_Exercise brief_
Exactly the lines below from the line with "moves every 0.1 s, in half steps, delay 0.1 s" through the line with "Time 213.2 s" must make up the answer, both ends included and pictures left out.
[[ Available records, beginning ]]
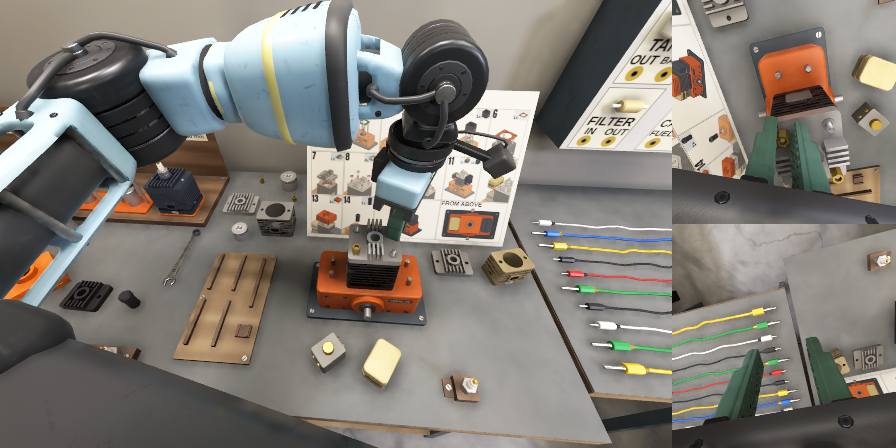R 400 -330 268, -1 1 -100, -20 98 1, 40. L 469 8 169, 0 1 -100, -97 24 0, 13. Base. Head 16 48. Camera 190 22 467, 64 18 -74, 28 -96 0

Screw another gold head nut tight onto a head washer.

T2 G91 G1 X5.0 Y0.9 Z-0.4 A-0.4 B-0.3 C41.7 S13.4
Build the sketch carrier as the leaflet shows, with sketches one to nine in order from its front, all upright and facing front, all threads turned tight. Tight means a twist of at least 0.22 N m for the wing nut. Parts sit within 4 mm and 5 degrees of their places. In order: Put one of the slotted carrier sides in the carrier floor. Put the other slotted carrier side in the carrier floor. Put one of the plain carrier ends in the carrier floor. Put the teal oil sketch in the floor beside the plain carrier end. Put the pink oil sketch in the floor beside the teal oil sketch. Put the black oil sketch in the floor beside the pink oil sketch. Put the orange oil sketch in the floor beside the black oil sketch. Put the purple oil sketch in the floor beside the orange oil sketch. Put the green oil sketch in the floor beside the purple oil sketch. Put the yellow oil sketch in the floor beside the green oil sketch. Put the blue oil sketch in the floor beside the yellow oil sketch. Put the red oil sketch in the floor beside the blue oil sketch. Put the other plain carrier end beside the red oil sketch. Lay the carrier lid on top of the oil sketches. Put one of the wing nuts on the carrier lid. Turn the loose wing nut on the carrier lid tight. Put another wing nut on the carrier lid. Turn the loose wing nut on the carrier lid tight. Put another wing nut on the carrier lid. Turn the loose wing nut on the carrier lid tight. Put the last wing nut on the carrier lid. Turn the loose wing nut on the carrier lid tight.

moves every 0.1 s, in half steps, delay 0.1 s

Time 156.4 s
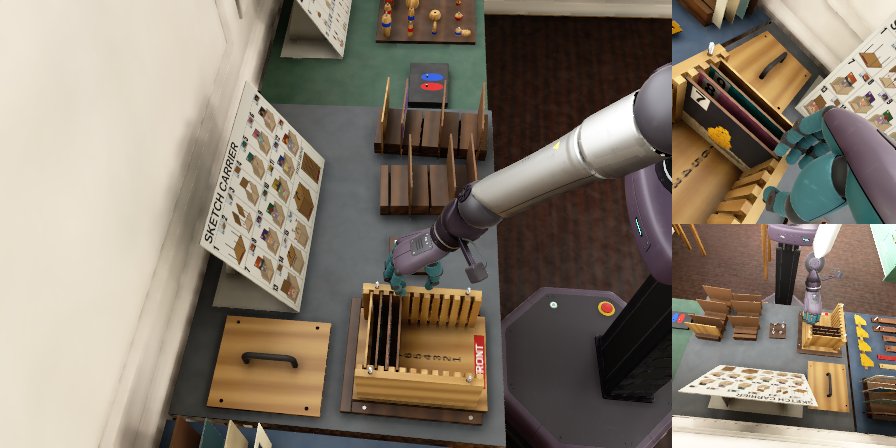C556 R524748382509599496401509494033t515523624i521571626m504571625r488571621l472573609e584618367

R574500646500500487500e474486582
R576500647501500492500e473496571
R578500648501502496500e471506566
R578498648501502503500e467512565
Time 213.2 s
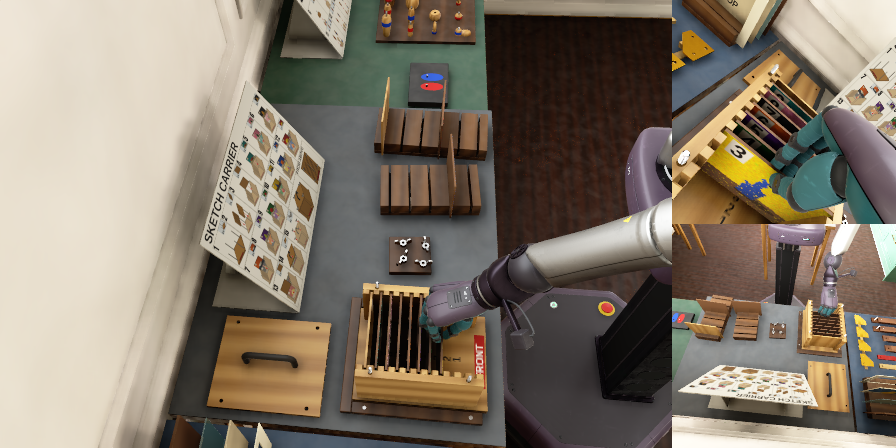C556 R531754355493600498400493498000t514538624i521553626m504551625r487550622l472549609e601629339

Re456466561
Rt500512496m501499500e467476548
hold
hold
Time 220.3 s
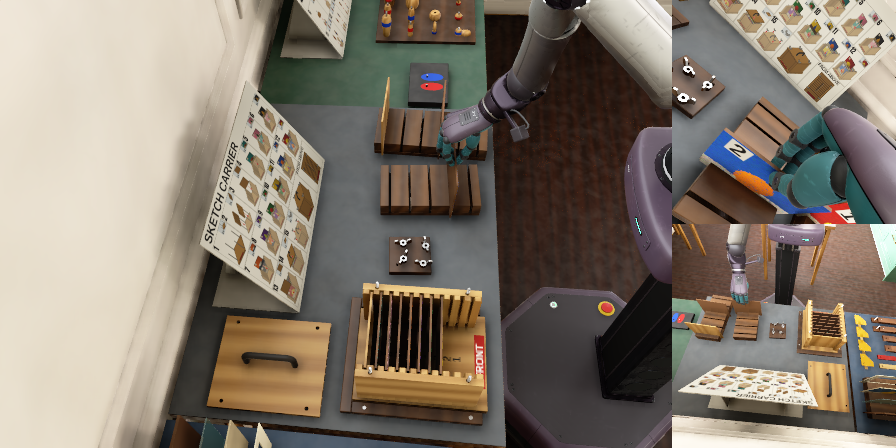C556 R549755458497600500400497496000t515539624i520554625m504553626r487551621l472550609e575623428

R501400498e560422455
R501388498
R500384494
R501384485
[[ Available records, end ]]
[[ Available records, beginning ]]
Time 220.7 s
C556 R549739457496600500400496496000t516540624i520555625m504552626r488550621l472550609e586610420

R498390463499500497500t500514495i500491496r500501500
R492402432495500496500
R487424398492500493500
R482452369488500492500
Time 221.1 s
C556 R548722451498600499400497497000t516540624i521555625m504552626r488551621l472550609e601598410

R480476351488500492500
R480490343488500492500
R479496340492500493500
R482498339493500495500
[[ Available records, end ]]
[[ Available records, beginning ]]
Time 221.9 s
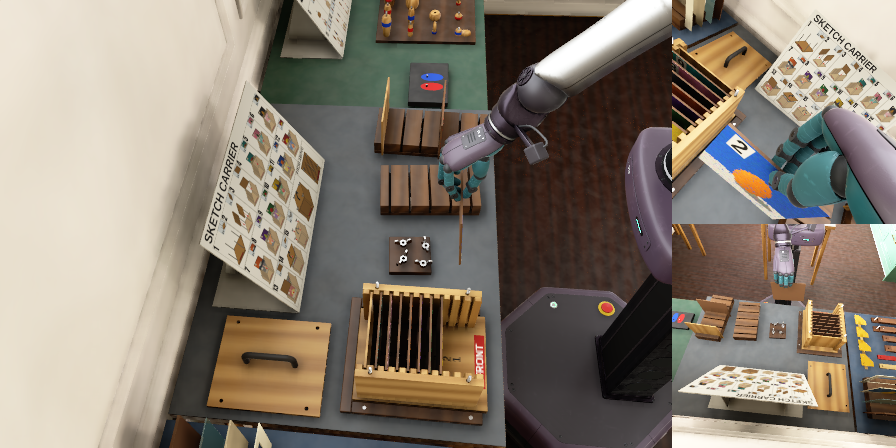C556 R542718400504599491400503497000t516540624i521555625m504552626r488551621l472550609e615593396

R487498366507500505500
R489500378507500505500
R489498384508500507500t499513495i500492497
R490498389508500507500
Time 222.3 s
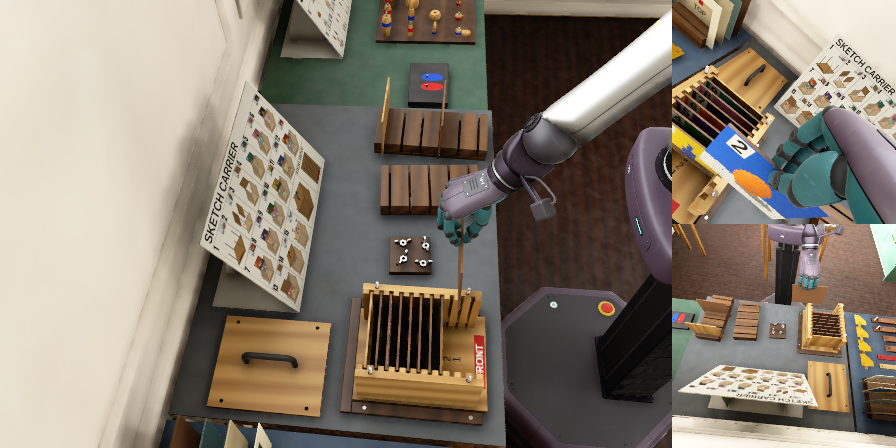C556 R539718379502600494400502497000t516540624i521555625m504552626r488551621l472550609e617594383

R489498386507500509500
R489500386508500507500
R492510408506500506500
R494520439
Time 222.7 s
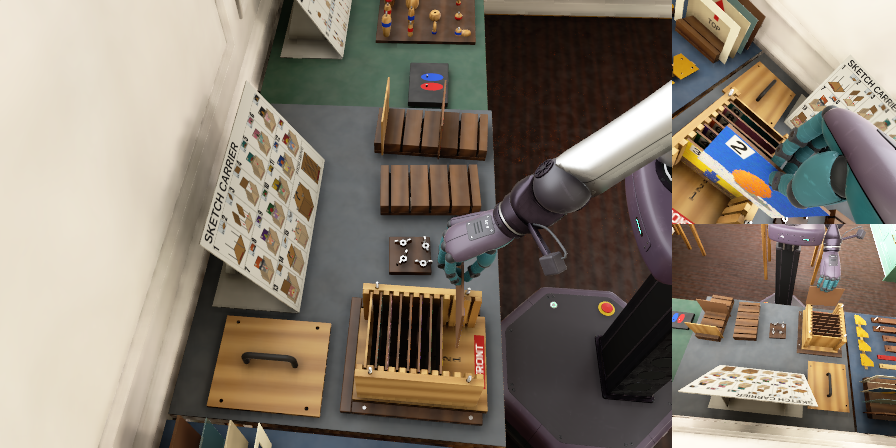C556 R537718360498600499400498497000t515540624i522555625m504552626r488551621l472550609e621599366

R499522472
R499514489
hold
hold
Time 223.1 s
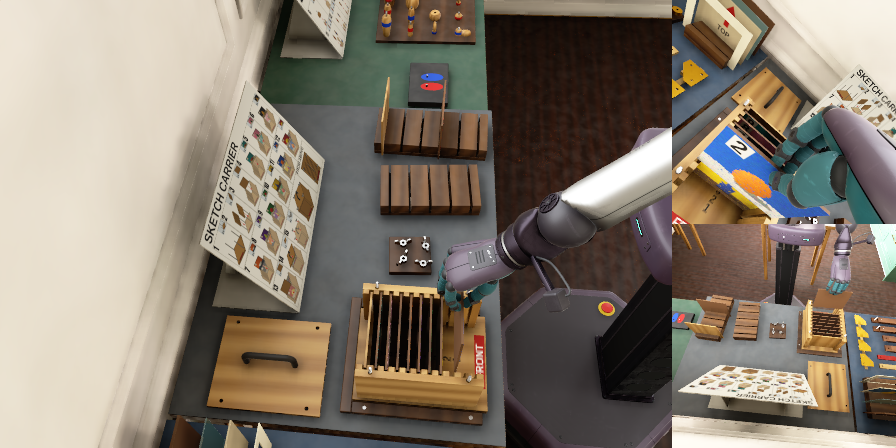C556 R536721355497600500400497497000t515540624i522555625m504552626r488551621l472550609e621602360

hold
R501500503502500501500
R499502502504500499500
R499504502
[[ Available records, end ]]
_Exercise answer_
moves every 0.1 s, in half steps, delay 0.1 s

Time 156.4 s
C556 R524748382509599496401509494033t515523624i521571626m504571625r488571621l472573609e584618367

R574500646500500487500e474486582
R576500647501500492500e473496571
R578500648501502496500e471506566
R578498648501502503500e467512565
Time 213.2 s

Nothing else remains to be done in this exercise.